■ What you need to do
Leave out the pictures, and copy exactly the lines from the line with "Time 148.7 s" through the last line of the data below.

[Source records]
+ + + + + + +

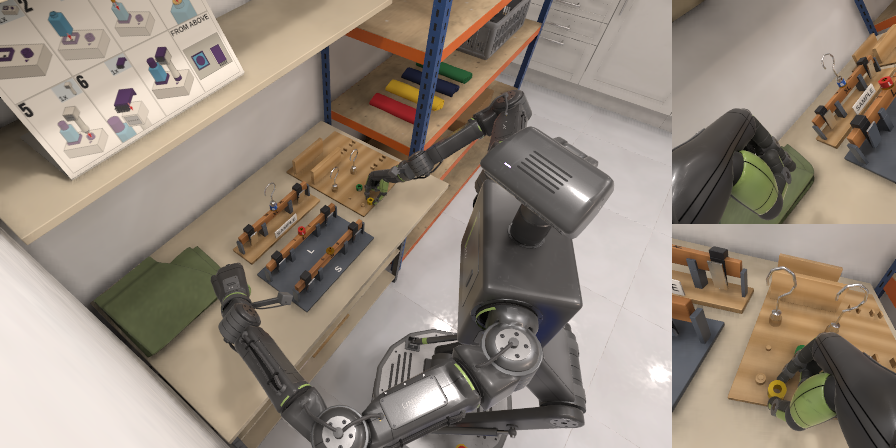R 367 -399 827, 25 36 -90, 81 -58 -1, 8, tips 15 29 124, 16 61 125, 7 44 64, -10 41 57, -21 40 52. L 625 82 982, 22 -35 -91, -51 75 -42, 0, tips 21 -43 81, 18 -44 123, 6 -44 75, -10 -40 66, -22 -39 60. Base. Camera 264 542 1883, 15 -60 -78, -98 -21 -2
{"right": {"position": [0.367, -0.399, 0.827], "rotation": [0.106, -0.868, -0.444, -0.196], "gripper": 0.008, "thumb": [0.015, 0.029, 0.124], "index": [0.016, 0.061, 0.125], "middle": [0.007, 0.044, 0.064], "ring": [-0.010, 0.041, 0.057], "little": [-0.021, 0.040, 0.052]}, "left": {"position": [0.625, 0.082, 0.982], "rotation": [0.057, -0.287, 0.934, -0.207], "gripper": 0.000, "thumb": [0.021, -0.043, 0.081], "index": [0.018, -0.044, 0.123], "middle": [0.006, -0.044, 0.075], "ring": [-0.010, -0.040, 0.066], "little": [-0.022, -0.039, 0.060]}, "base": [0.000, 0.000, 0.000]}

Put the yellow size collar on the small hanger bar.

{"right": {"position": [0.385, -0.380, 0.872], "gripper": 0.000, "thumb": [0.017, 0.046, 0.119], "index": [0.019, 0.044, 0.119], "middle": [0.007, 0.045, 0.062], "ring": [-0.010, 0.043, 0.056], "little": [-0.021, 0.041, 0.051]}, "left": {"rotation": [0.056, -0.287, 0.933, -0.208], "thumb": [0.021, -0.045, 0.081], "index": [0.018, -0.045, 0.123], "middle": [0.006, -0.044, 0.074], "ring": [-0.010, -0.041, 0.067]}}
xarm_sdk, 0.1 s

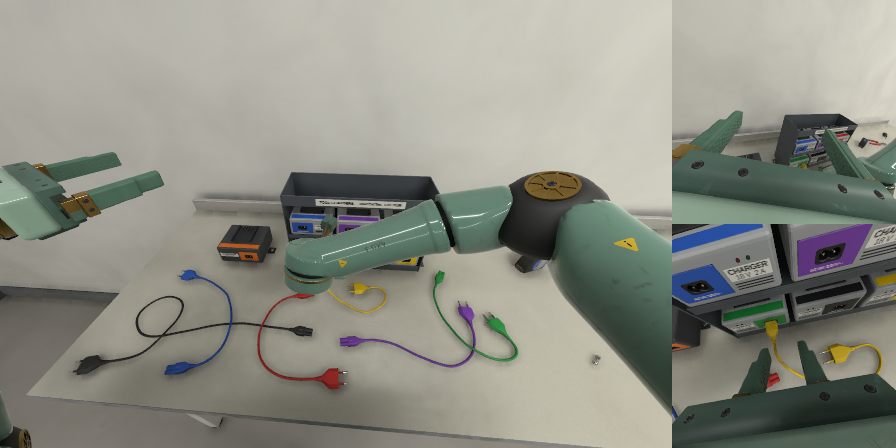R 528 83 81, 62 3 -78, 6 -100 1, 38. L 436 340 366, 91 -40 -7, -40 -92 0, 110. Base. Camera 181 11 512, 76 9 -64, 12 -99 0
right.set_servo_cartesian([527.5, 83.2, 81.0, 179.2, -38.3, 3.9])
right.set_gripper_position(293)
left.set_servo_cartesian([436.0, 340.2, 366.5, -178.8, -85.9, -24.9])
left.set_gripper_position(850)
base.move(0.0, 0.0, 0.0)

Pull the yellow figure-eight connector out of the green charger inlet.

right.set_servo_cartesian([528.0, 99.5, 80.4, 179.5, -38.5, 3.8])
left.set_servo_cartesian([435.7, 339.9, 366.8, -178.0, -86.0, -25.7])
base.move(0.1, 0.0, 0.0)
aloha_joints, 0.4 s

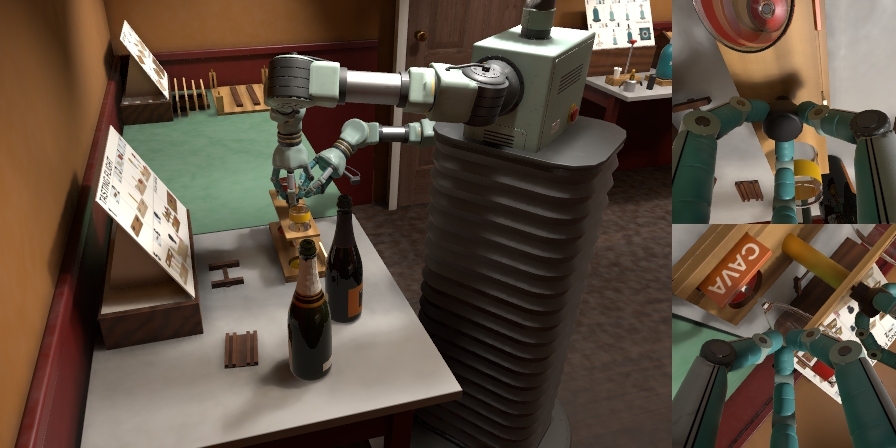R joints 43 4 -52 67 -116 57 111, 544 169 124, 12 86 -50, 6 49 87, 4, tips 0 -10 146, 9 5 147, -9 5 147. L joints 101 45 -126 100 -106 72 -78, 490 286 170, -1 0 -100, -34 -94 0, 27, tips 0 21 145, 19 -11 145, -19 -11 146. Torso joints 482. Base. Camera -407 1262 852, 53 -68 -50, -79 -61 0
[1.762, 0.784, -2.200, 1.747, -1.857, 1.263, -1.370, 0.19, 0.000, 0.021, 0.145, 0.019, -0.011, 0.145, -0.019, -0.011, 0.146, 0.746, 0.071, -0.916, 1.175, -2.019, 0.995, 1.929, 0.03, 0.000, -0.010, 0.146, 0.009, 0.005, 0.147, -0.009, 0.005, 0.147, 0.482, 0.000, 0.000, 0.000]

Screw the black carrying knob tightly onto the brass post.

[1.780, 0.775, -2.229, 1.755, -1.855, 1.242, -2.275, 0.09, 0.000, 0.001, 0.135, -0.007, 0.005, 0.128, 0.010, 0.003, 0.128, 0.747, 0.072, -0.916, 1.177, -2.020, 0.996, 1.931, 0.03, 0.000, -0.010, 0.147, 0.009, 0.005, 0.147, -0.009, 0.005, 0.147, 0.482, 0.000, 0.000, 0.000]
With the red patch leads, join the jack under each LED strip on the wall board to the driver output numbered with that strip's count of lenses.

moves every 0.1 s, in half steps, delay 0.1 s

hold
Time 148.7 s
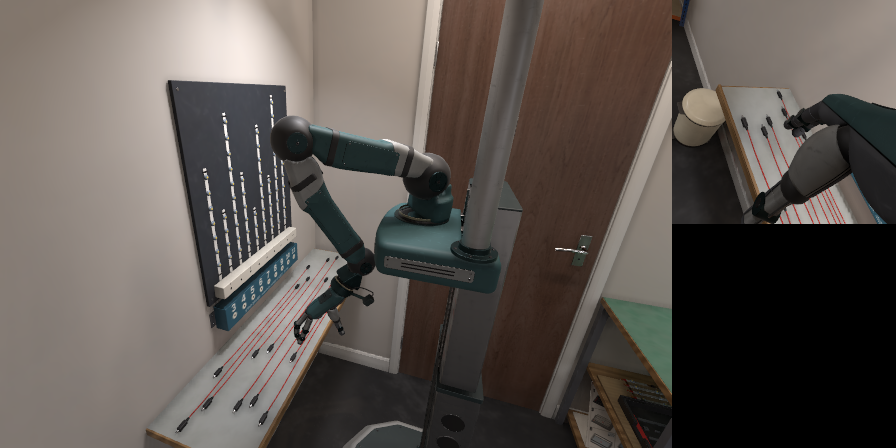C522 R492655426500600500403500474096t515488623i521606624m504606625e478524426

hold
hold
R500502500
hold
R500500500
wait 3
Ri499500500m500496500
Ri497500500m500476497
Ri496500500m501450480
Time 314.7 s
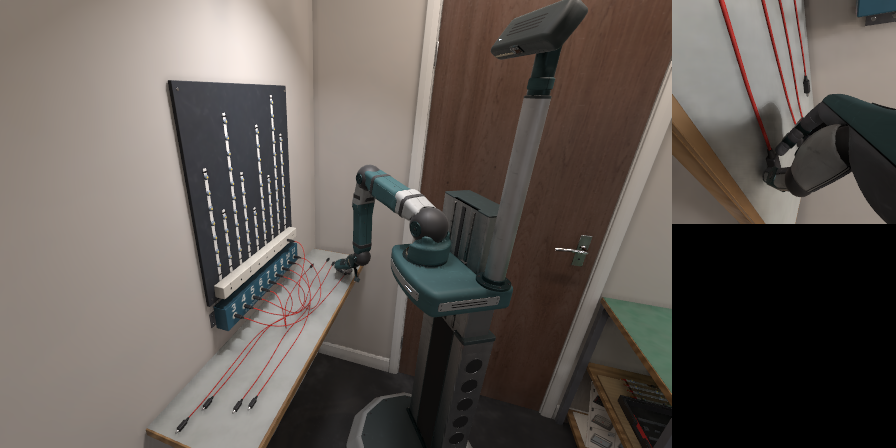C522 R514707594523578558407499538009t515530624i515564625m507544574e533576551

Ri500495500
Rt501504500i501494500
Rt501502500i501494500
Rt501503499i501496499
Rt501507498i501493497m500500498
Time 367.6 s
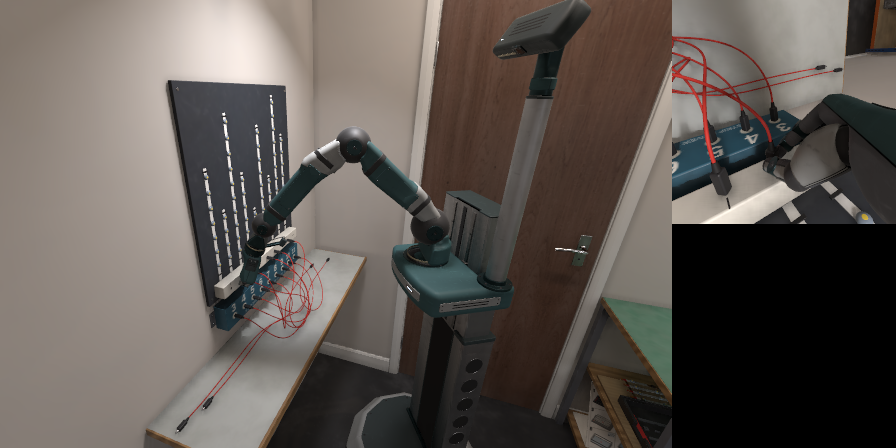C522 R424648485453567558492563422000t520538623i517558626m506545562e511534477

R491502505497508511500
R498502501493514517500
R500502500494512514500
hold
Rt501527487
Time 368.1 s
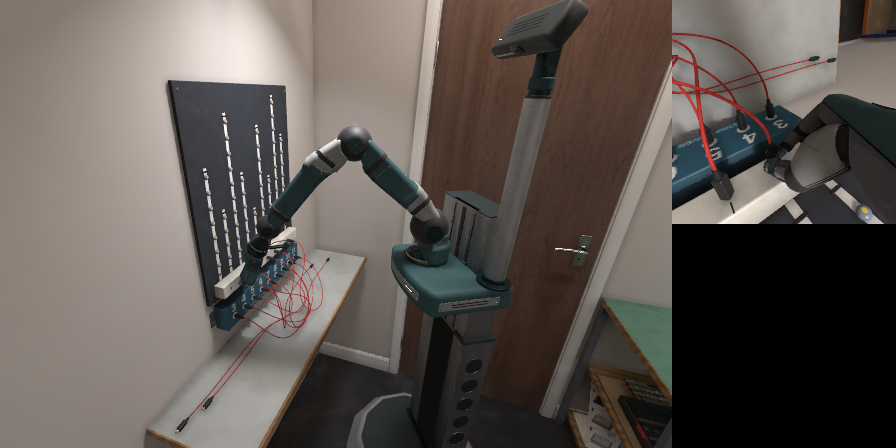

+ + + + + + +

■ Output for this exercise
Time 148.7 s
C522 R492655426500600500403500474096t515488623i521606624m504606625e478524426

hold
hold
R500502500
hold
R500500500
wait 3
Ri499500500m500496500
Ri497500500m500476497
Ri496500500m501450480
Time 314.7 s
C522 R514707594523578558407499538009t515530624i515564625m507544574e533576551

Ri500495500
Rt501504500i501494500
Rt501502500i501494500
Rt501503499i501496499
Rt501507498i501493497m500500498
Time 367.6 s
C522 R424648485453567558492563422000t520538623i517558626m506545562e511534477

R491502505497508511500
R498502501493514517500
R500502500494512514500
hold
Rt501527487
Time 368.1 s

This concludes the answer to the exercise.